Local Name: “Pollo” or “Pulao”
Chinese Name: 抓饭 (zhuā fàn)
Alternate Names: Rice pilaf, Uyghur rice
Description: Dish of rice mixed with carrots and various other ingredients usually topped with a sizable portion of lamb meat.
In Spanish, it means “chicken”, but for the Uyghur in Xinjiang it translates into a tasty plate of rice and lamb. I have no numbers to back this theory up, but I would venture to guess that this dish (which is also called “pollo”, “zhua fan” or even “pilaf”) is the most popular cuisine from the Uyghur culture. I’m sure anyone who has tasted it will agree with me – it’s some good stuff!
What’s In It?
The main ingredients of pollo are fairly simple.
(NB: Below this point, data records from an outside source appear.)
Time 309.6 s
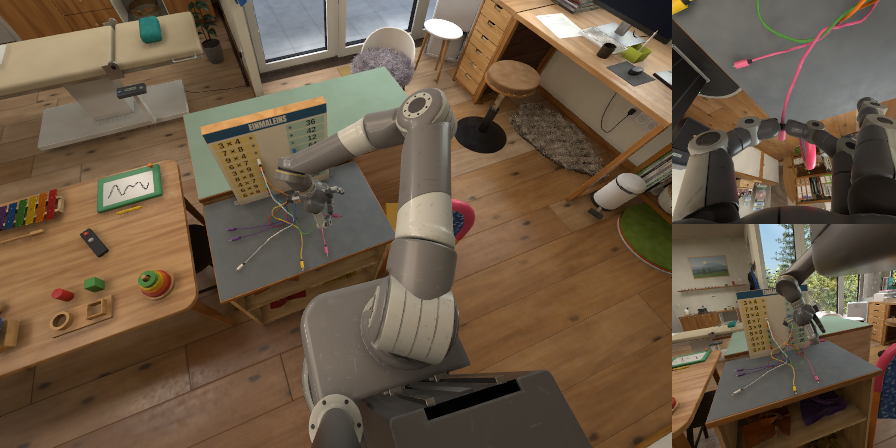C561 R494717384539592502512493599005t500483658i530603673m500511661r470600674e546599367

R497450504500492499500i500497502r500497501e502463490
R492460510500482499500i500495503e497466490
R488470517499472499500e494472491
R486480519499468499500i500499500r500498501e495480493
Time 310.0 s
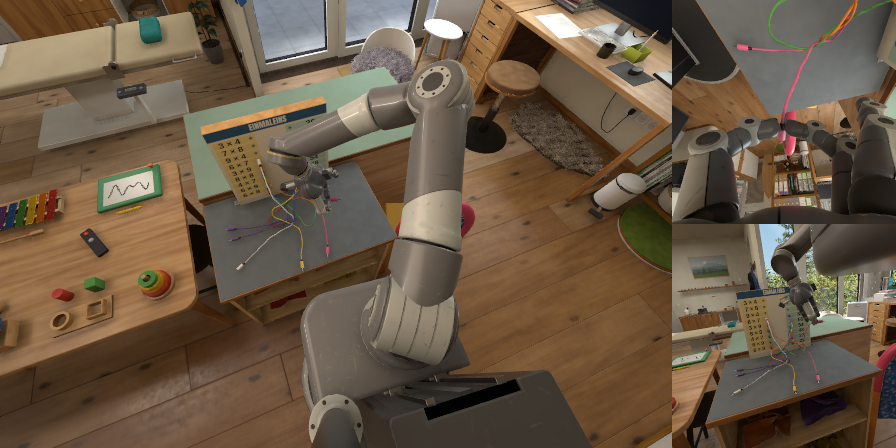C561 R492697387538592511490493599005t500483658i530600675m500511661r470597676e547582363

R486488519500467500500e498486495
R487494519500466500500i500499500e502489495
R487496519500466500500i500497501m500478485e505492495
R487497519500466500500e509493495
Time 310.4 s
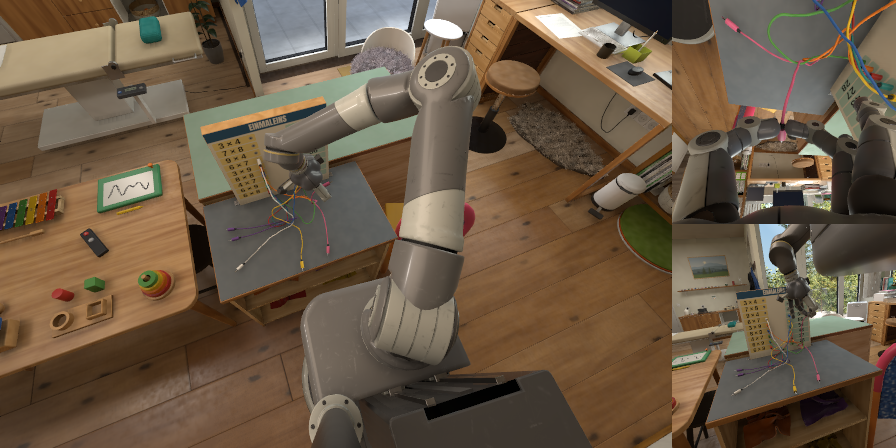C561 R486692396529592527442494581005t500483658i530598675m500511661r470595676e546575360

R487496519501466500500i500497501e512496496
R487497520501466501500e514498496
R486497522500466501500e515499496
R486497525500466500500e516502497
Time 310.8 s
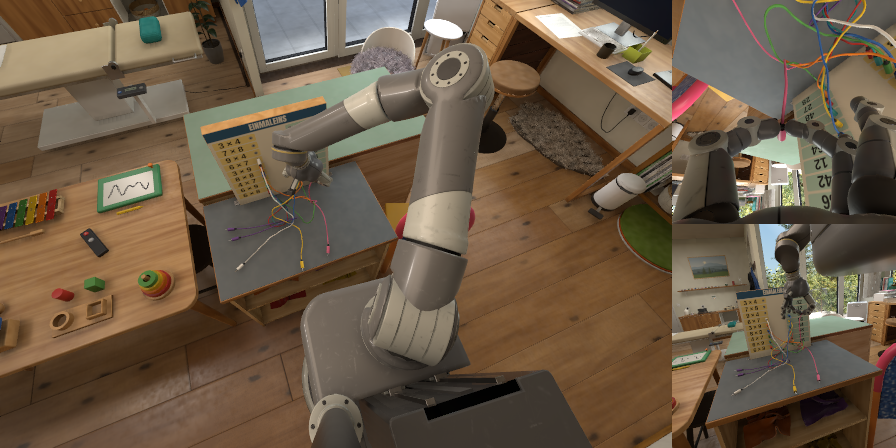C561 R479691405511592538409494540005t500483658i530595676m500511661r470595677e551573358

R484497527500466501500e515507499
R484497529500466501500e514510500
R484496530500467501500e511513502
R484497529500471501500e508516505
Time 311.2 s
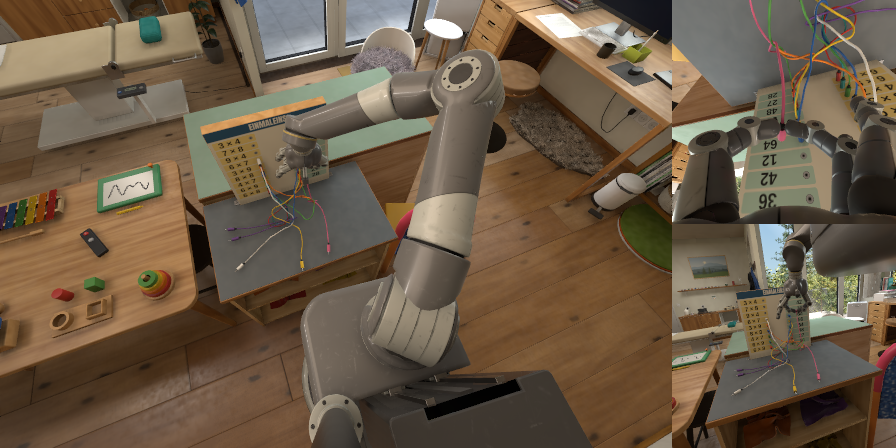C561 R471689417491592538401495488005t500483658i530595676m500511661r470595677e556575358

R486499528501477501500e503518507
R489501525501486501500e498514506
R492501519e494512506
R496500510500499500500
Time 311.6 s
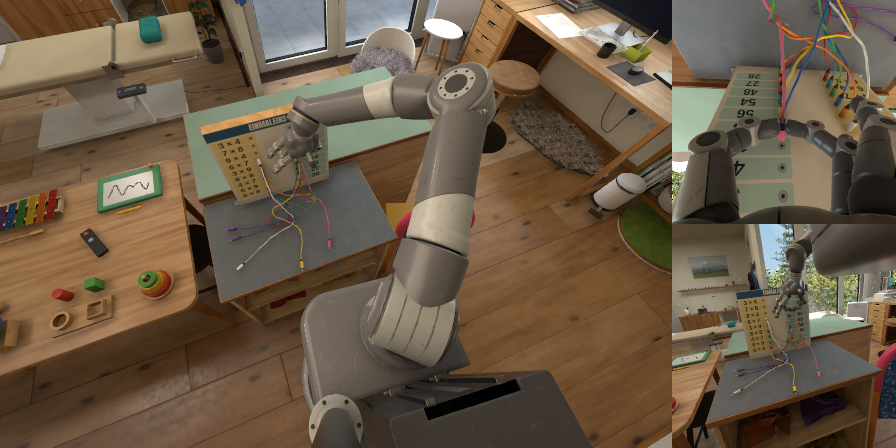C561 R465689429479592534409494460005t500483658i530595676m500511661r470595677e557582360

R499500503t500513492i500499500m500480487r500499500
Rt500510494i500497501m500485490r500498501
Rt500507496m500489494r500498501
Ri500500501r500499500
A bunch of rice, carrots, onions and chunks of lamb is cooked in a whole ton of oil – and I do mean a ton of oil.
You’re not going to find this dish on any weight-watchers list, that’s for sure. Everything else is up to the individual cook. Some people like to add other meats like chicken (but never pork!) while other people like to make it sweeter with raisins, apricots, or other small fruits.
Ordering in a Restaurant
First of all, any restaurant claiming to be a “Uyghur” or “Xinjiang” restaurant that doesn’t serve this dish isn’t authentic. Get out of there immediately! It’d be like going to a Italian restaurant and finding out they don’t serve spaghetti – it just doesn’t happen. Because of the comparatively long preparation time, though, it’s usually only served during lunch so don’t expect to be able to order it late at night.
It used to be that this was a community dish placed in the middle of a table for all to eat and although this still holds true for some places like Kashgar, most restaurants will serve each person their own plate. Another former custom was to eat this dish with your hands
(hence the full Chinese name “手抓饭” meaning “rice eaten with hands”), but contrary to what you might read elsewhere this doesn’t happen much anymore. Most restaurants will give you a spoon and everybody I’ve seen uses it. Don’t embarrass yourself.
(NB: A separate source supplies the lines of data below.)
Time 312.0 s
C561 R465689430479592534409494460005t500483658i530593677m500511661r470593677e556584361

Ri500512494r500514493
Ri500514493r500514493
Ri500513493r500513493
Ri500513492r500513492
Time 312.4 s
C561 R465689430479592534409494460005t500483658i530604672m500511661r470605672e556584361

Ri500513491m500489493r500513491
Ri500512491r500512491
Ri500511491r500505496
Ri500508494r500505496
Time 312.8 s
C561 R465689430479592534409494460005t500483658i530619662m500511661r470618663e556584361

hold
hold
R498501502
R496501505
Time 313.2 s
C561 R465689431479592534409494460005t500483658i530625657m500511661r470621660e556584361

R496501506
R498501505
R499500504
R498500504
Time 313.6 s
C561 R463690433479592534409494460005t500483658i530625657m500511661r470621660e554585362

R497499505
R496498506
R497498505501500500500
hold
Because pollo is very heavy on the oil a small cold plate of cooked mixed vegetables soaked in vinegar and spices is usually served along side the dish. If you’re lucky you might even get a complimentary bowl of Uyghur yoghurt, but don’t count on it.
Can I Make It Myself?
A dish like this has got to be easy to make, right? Well…kind of. While usually pollo is cooked in a large wok I’ve also seen it prepared in a regular rice cooker. It’s not as good, of course, but if you don’t live here how would you know! The hardest part would be finding and selecting good lamb meat, the foundation of a great plate of pollo. The rest is just dropping it in the pot (or wok) and stirring.
If you’re looking for a recipe though, I’m sorry to disappoint you. My wife refuses to let me publish hers and I think that’s probably a good idea. You need to just visit a good Xinjiang restaurant and try it yourself before attempting to botch up this excellent dish. It took generations for the Uyghur to perfect pollo and you’re not going to replicate it with your electric stove or rice cooker.